OpenAI’s Altman ‘excited’ for event at Microsoft headquarters
(Bloomberg) — Microsoft Corp. unveiled plans for an event on Tuesday at its headquarters, leaving the subject open to speculation as the company steps up its bets on artificial intelligence — including adding OpenAI’s ChatGPT bot into its Bing search engine.
The company didn’t disclose the content of the 10 a.m. local time event at the Redmond, Washington, headquarters in an invitation to reporters, but said it will “share some progress on a few exciting projects.” Microsoft has been accelerating investments in artificial intelligence and competition in the field of generative AI — named for the ability to generate new content from digital troves of text, photos and art — is heating up.

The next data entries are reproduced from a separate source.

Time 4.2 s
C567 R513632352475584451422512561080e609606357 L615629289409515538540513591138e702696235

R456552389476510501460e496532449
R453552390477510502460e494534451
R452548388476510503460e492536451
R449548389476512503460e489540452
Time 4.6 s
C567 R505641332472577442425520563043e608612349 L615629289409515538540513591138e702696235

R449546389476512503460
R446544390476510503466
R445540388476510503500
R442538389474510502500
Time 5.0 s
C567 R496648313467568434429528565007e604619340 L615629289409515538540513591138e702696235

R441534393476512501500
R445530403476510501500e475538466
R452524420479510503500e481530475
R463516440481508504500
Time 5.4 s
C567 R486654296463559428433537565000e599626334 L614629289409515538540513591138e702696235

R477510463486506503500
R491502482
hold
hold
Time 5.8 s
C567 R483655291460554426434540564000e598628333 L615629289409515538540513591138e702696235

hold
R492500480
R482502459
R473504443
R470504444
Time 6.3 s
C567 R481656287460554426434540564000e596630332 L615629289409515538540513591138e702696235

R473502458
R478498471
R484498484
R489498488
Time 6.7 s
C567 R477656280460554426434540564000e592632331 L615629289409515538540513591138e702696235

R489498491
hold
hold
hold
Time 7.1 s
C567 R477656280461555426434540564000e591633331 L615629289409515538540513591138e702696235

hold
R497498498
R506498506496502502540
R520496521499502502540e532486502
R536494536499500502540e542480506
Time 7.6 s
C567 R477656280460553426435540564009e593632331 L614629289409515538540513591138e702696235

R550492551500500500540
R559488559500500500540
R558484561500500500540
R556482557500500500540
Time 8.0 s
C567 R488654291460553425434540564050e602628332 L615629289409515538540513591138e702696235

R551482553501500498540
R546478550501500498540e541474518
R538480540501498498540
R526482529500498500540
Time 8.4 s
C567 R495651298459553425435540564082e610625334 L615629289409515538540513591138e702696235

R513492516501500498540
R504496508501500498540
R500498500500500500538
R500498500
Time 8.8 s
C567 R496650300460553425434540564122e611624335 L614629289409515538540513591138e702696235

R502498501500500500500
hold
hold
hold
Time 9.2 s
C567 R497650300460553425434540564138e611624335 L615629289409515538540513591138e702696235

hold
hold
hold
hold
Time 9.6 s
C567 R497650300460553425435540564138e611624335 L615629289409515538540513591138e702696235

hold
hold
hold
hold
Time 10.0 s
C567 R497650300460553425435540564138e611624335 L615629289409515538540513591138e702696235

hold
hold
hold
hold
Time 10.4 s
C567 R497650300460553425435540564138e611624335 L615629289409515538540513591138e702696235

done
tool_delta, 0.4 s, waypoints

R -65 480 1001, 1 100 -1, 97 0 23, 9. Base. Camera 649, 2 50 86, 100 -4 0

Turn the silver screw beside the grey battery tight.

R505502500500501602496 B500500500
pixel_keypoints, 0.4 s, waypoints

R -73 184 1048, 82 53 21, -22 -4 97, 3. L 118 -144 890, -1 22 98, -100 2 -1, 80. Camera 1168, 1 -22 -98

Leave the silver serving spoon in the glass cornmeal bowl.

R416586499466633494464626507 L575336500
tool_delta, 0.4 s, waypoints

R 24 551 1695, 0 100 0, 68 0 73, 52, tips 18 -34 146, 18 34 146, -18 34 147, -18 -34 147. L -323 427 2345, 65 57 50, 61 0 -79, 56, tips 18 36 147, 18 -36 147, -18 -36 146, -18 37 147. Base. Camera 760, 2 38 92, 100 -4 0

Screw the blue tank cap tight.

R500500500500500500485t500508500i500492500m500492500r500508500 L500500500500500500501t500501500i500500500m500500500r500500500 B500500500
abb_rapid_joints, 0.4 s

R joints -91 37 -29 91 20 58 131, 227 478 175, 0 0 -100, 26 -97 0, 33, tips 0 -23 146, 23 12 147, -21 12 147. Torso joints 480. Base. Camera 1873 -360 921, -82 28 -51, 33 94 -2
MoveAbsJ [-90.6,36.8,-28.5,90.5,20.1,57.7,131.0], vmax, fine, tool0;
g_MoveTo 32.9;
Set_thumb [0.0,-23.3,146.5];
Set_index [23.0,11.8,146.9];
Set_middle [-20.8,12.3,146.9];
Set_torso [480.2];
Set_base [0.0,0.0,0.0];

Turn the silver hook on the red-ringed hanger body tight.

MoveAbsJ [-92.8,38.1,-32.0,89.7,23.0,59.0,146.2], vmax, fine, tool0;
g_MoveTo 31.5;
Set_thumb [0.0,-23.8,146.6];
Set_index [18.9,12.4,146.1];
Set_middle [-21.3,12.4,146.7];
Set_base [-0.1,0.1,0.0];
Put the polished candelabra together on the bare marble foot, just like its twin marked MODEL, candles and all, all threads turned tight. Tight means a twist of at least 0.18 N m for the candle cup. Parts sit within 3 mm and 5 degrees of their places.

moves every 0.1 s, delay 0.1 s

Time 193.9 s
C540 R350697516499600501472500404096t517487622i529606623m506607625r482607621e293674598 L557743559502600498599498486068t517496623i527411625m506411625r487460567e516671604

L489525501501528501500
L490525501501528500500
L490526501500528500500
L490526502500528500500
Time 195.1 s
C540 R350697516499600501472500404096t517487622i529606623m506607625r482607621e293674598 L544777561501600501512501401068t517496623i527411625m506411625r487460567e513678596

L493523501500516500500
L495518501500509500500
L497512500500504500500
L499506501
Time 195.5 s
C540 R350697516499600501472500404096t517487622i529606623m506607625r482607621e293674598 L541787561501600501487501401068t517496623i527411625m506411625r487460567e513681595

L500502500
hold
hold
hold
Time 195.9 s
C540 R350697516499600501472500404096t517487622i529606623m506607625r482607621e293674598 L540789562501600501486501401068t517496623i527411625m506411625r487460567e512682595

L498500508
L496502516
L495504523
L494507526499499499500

Microsoft has been preparing to add ChatGPT to Bing to offer better, more precise answers to queries, rather than a list of links, in a yet another bid to take some market share from Google’s highly dominant search engine, a person familiar with the matter said last month. Bing has about 9% of the global search market, according to analyst Statista.
The software giant also announced last month that it was making a multibillion investment, which a person familiar put at $10 billion, in OpenAI over several years. The two companies are growing closer with Microsoft providing cloud-computing power to OpenAI while blending the systems developed by the AI research lab into its own software. Sam Altman, the startup’s co-founder and chief executive officer, on Monday tweeted a photo with Microsoft CEO Satya Nadella saying he was at Microsoft headquarters and “excited” for Tuesday’s event.
Alphabet Inc.’s Google said Monday that it has released a ChatGPT rival, called Bard, for testing and the general public will be able to use the service “in the coming weeks.” Bard is based on LaMDA, a large language model developed by Google that stirred controversy in May when a Google software engineer publicly asserted that the AI was “sentient” — a claim that has widely been disputed. The chatbot aims to generate detailed answers when given simple prompts, such as what to make for lunch or how to plan a friend’s baby shower.Read more: Google Releases ChatGPT Rival AI ‘Bard’ to Early Testers
Google also offered a look at some AI-powered features that will soon appear in its search and are intended to offer users insights for queries where there’s no one correct answer.